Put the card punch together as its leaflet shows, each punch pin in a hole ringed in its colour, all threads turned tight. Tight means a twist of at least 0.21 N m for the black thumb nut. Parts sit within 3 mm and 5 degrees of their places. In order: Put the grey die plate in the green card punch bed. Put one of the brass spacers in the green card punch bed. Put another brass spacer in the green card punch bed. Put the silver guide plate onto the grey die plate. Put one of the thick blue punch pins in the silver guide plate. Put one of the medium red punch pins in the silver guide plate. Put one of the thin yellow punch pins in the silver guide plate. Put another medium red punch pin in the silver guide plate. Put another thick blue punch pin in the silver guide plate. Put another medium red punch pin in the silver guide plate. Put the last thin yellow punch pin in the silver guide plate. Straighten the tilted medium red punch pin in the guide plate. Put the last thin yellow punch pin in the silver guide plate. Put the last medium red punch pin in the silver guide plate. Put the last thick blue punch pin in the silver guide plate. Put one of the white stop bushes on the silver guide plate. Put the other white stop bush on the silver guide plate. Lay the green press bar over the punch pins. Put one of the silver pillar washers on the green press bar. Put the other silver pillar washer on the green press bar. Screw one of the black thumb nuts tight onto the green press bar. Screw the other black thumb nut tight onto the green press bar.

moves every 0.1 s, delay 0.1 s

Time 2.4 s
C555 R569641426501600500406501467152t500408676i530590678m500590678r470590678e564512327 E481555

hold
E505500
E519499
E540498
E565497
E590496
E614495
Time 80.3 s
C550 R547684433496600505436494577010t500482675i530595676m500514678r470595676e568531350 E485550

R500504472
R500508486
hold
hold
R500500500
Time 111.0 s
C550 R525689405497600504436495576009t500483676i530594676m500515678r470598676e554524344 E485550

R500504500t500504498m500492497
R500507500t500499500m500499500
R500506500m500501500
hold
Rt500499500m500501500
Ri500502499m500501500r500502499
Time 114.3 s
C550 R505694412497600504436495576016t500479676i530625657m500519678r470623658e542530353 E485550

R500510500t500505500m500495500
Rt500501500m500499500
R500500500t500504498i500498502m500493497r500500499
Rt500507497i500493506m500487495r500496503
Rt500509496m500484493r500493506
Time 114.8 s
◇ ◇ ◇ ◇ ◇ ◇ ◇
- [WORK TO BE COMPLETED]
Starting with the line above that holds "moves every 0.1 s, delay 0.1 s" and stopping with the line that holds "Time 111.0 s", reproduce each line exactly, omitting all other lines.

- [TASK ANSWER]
moves every 0.1 s, delay 0.1 s

Time 2.4 s
C555 R569641426501600500406501467152t500408676i530590678m500590678r470590678e564512327 E481555

hold
E505500
E519499
E540498
E565497
E590496
E614495
Time 80.3 s
C550 R547684433496600505436494577010t500482675i530595676m500514678r470595676e568531350 E485550

R500504472
R500508486
hold
hold
R500500500
Time 111.0 s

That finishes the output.